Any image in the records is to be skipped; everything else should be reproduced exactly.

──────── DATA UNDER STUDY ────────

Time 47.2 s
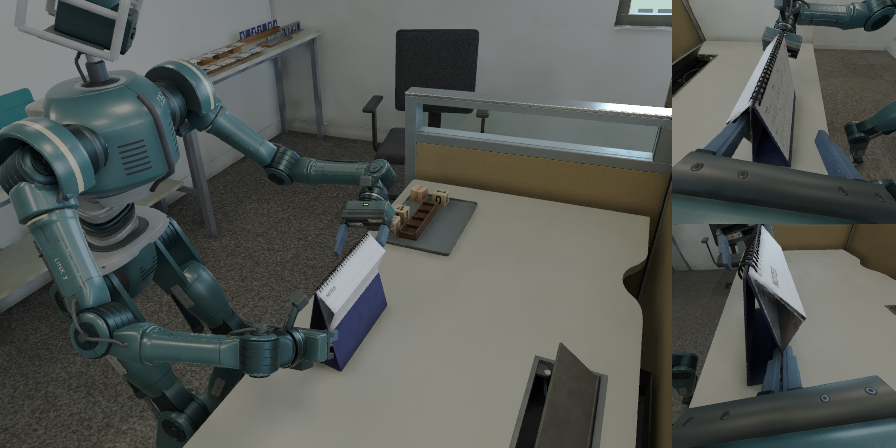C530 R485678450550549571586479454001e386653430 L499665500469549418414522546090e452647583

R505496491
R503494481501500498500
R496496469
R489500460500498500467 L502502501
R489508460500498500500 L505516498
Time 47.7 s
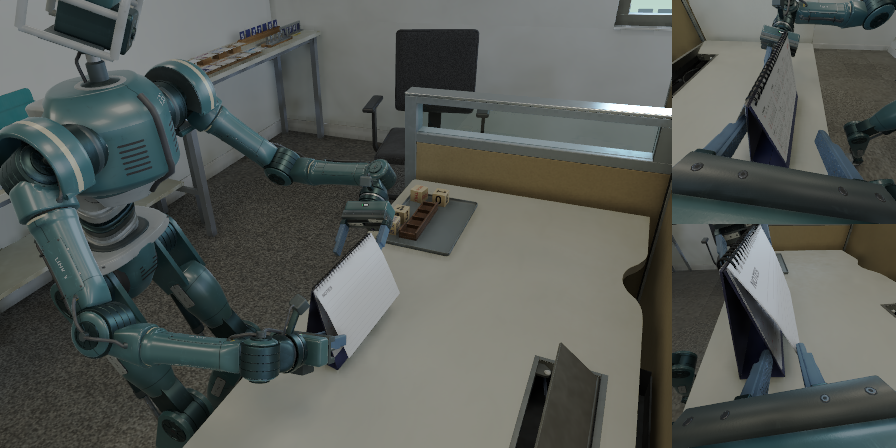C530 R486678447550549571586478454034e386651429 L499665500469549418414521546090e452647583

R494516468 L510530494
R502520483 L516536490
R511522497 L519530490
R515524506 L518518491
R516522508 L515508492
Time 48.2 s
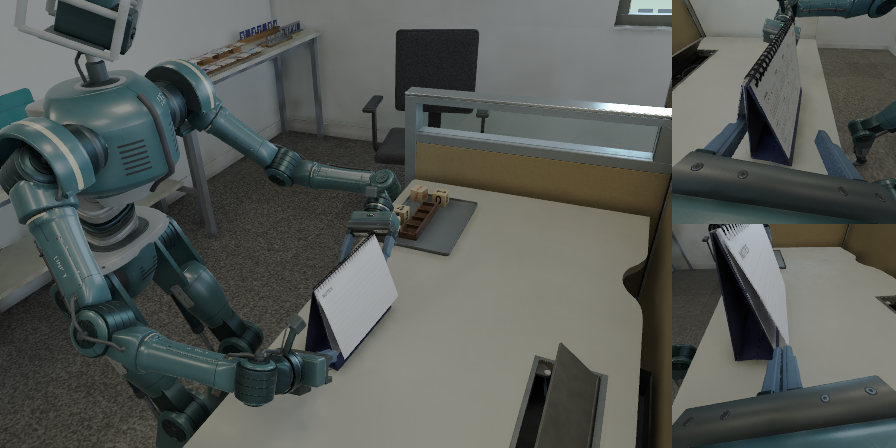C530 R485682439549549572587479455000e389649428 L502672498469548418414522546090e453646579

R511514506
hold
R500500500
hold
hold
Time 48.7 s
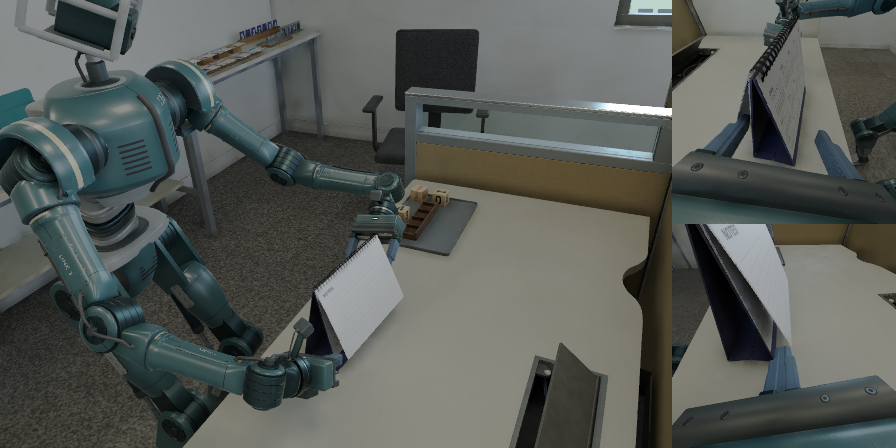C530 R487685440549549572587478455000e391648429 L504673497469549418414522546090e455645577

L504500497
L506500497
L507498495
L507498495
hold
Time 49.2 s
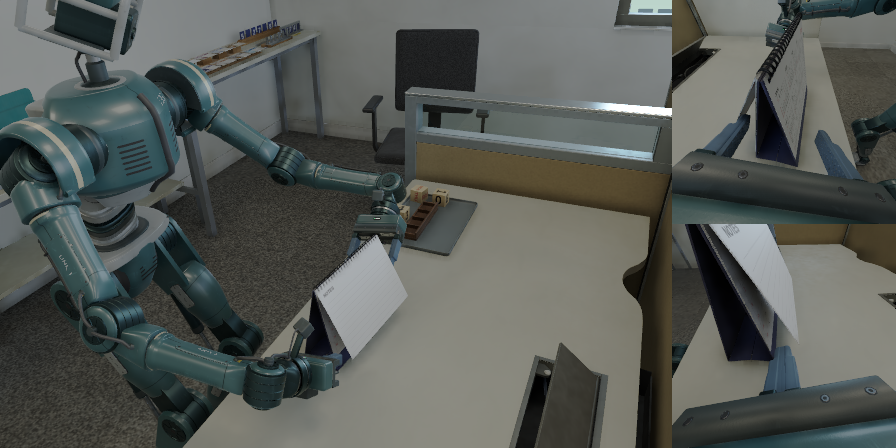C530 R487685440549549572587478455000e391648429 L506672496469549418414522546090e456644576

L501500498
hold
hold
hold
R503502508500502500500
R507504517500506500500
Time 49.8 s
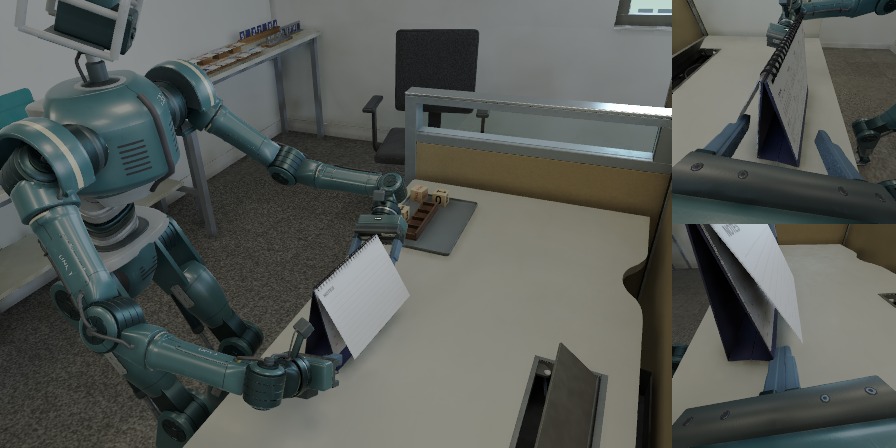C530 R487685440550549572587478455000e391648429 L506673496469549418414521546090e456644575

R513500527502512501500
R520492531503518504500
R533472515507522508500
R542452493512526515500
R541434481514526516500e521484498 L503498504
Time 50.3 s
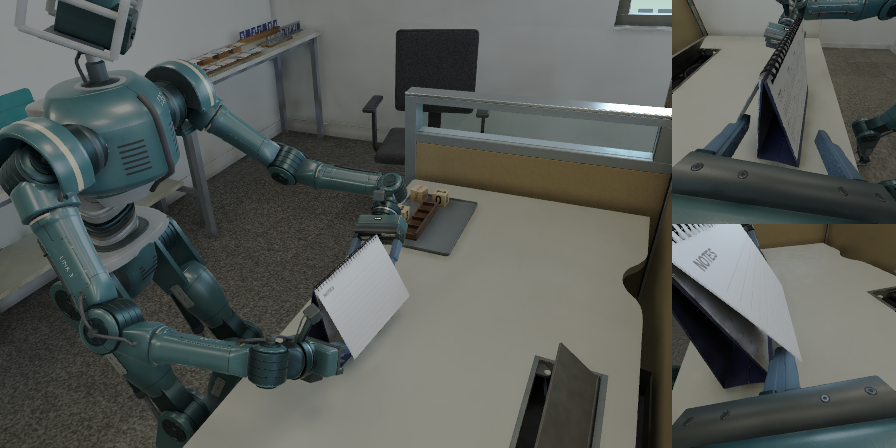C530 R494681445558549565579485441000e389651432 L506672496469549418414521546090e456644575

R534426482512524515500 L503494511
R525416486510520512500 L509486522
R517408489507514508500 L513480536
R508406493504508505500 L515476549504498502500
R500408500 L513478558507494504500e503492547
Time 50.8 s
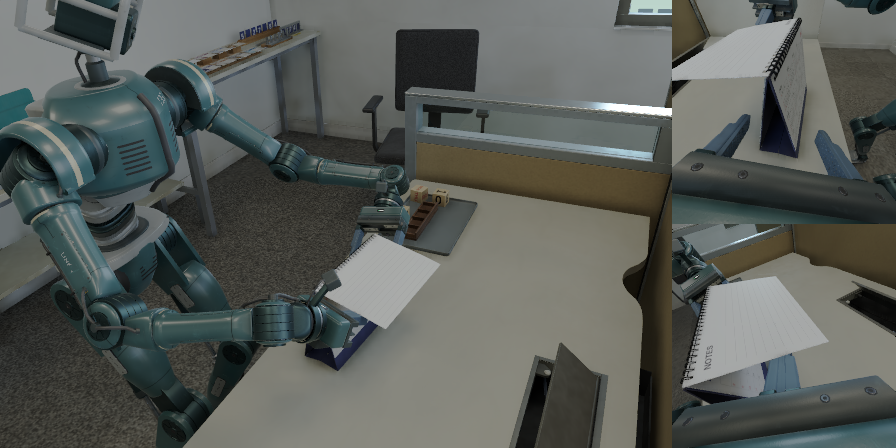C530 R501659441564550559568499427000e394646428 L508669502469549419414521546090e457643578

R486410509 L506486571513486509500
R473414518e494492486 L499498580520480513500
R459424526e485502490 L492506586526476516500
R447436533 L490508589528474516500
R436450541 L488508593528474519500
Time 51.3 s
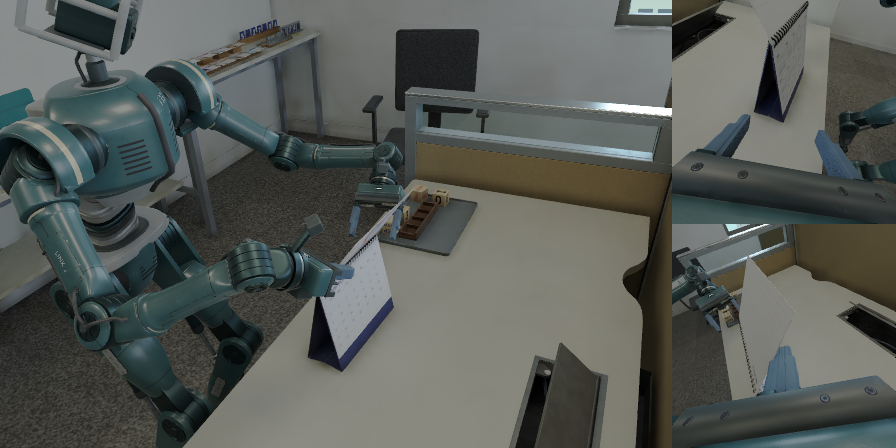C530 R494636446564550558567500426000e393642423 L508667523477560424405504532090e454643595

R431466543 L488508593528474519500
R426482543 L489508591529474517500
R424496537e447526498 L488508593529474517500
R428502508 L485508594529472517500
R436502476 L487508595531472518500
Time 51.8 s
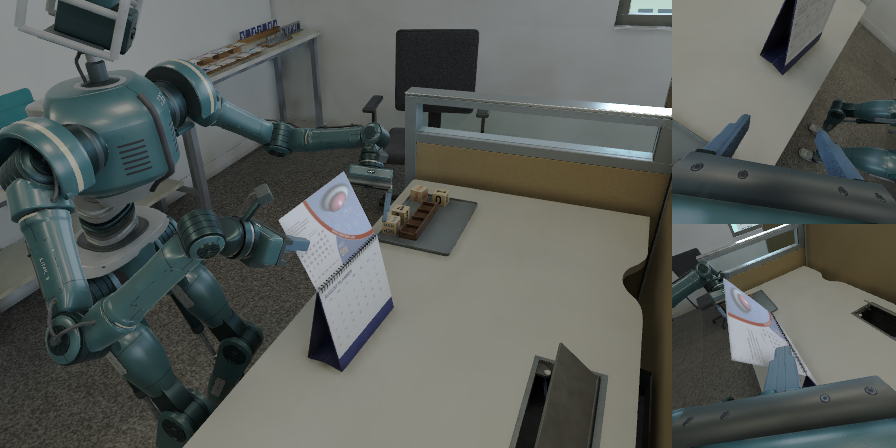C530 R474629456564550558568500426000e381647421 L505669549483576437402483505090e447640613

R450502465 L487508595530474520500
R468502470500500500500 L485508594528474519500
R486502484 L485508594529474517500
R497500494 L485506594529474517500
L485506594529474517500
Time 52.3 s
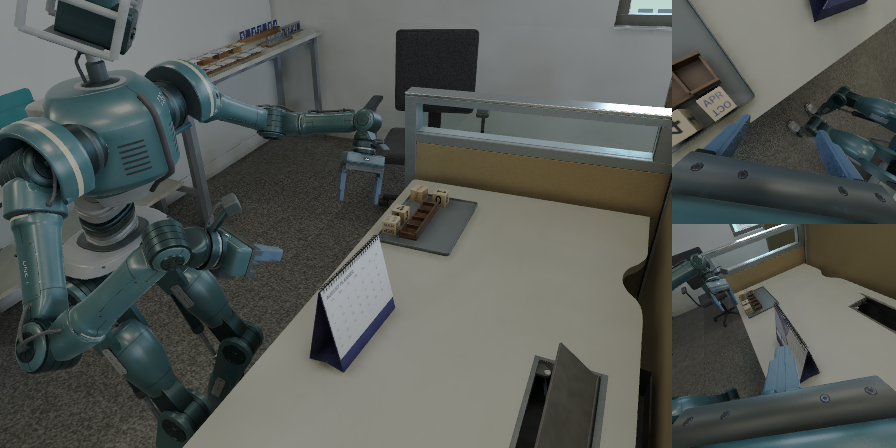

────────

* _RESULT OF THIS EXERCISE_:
Time 47.2 s
C530 R485678450550549571586479454001e386653430 L499665500469549418414522546090e452647583

R505496491
R503494481501500498500
R496496469
R489500460500498500467 L502502501
R489508460500498500500 L505516498
Time 47.7 s
C530 R486678447550549571586478454034e386651429 L499665500469549418414521546090e452647583

R494516468 L510530494
R502520483 L516536490
R511522497 L519530490
R515524506 L518518491
R516522508 L515508492
Time 48.2 s
C530 R485682439549549572587479455000e389649428 L502672498469548418414522546090e453646579

R511514506
hold
R500500500
hold
hold
Time 48.7 s
C530 R487685440549549572587478455000e391648429 L504673497469549418414522546090e455645577

L504500497
L506500497
L507498495
L507498495
hold
Time 49.2 s
C530 R487685440549549572587478455000e391648429 L506672496469549418414522546090e456644576

L501500498
hold
hold
hold
R503502508500502500500
R507504517500506500500
Time 49.8 s
C530 R487685440550549572587478455000e391648429 L506673496469549418414521546090e456644575

R513500527502512501500
R520492531503518504500
R533472515507522508500
R542452493512526515500
R541434481514526516500e521484498 L503498504
Time 50.3 s
C530 R494681445558549565579485441000e389651432 L506672496469549418414521546090e456644575

R534426482512524515500 L503494511
R525416486510520512500 L509486522
R517408489507514508500 L513480536
R508406493504508505500 L515476549504498502500
R500408500 L513478558507494504500e503492547
Time 50.8 s
C530 R501659441564550559568499427000e394646428 L508669502469549419414521546090e457643578

R486410509 L506486571513486509500
R473414518e494492486 L499498580520480513500
R459424526e485502490 L492506586526476516500
R447436533 L490508589528474516500
R436450541 L488508593528474519500
Time 51.3 s
C530 R494636446564550558567500426000e393642423 L508667523477560424405504532090e454643595

R431466543 L488508593528474519500
R426482543 L489508591529474517500
R424496537e447526498 L488508593529474517500
R428502508 L485508594529472517500
R436502476 L487508595531472518500
Time 51.8 s
C530 R474629456564550558568500426000e381647421 L505669549483576437402483505090e447640613

R450502465 L487508595530474520500
R468502470500500500500 L485508594528474519500
R486502484 L485508594529474517500
R497500494 L485506594529474517500
L485506594529474517500
Time 52.3 s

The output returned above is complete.